By clicking “Sign up for GitHub”, you agree to our terms of service and privacy statement. We’ll occasionally send you account related emails.

Already on GitHub? Sign in to your account

The server is always down while installing QAT driver #104

Open
onioner opened this issue Mar 13, 2019 · 3 comments
Open

The server is always down while installing QAT driver #104

onioner opened this issue Mar 13, 2019 · 3 comments

Comments

@onioner
Copy link

onioner commented Mar 13, 2019

Hi Team,

I'm not sure whether I should ask questions here. This problem has been bothering me for a long time.
While I installing QAT driver, the server is always down after a certain step. I have to restart server through field engineer, and then I reinstall QAT driver, the problem won't happen again.

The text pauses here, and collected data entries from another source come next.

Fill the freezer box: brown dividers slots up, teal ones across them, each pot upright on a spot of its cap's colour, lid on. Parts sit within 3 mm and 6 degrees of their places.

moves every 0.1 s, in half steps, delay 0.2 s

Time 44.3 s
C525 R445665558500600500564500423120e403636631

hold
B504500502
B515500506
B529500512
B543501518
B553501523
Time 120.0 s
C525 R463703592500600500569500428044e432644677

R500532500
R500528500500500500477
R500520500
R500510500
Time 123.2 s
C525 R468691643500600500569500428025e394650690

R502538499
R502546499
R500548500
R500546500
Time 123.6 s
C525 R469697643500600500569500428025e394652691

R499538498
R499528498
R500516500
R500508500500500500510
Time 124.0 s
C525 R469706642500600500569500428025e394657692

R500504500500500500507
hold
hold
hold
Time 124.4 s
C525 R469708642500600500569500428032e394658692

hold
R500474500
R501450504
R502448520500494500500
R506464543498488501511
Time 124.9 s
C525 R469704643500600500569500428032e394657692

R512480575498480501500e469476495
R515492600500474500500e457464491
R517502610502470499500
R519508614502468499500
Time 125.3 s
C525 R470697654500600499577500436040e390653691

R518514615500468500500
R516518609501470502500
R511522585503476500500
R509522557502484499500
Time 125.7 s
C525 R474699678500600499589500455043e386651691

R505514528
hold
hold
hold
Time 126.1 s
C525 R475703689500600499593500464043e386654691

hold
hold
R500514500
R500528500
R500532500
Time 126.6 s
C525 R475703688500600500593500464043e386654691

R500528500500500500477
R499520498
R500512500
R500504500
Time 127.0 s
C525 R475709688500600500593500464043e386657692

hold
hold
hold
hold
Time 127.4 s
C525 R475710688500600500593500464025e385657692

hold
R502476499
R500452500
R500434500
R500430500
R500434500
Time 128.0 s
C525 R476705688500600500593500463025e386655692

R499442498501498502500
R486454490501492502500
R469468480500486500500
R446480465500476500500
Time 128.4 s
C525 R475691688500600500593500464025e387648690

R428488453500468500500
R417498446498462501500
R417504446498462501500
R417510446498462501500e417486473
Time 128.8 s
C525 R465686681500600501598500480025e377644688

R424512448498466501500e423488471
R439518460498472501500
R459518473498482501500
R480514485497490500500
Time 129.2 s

make[3]: Leaving directory `/usr/src/kernels/2.6.32-642.el6.x86_64'
make[2]: Leaving directory `/usr/local/src/ssl/qat1.7.l.4.4.0-00023/quickassist/qat'
Creating startup and kill scripts
Copying libqat_s.so to /usr/local/QAT_driver/lib
Copying libusdm_drv_s.so to /usr/local/QAT_driver/lib
Copying usdm module to system drivers
Creating udev rules
Creating module.dep file for QAT released kernel object
This will take a few moments
Starting QAT service
Stopping all devices.
Failed to stop device

Connection closed by foreign host.

Disconnected from remote host at 12:31:37.

OS: CentOS 6.8
kernel: 2.6.32-642.el6.x86_64
driver version: qat1.7.l.4.4.0-00023

Thanks in advance!

@Yogaraj-Alamenda
Copy link
Contributor

Hi @onioner

I suspect there is some problem in disabling the kernel QAT Driver that comes included with your CentOS distribution
Could you please try blacklisting the QAT driver from kernel distribution using the below commands, reboot and try the driver installation again.

echo "blacklist intel_qat" > /etc/modprobe.d/blacklist-intel_qat.conf
echo "blacklist qat_dh895xcc" > /etc/modprobe.d/blacklist-qat_dh895xcc.conf 
echo "blacklist qat_c6xx" > /etc/modprobe.d/blacklist-qat_c6xx.conf

This will blacklist the qat_dh895xcc and qat_c6xx driver modules being loaded by default during system bootup.
If you still see the issue, Could you please share the InstallerLog.txt along with dmesg log for further investigation ?

@onioner
Copy link
Author

onioner commented Mar 15, 2019

Hi @Yogaraj-Alamenda

Thanks very much, you are right, the problem didn't happen again.

make[3]: Leaving directory `/usr/src/kernels/2.6.32-642.el6.x86_64'
make[2]: Leaving directory `/usr/local/src/ssl/qat1.7.l.4.4.0-00023/quickassist/qat'
Creating startup and kill scripts
Copying libqat_s.so to /usr/local/QAT_driver/lib
Copying libusdm_drv_s.so to /usr/local/QAT_driver/lib
Copying usdm module to system drivers
Creating udev rules
Creating module.dep file for QAT released kernel object
This will take a few moments
Starting QAT service
Can not open /dev/qat_adf_ctl
Stopping all devices.
Restarting all devices.
Processing /etc/dh895xcc_dev0.conf
Checking status of all devices.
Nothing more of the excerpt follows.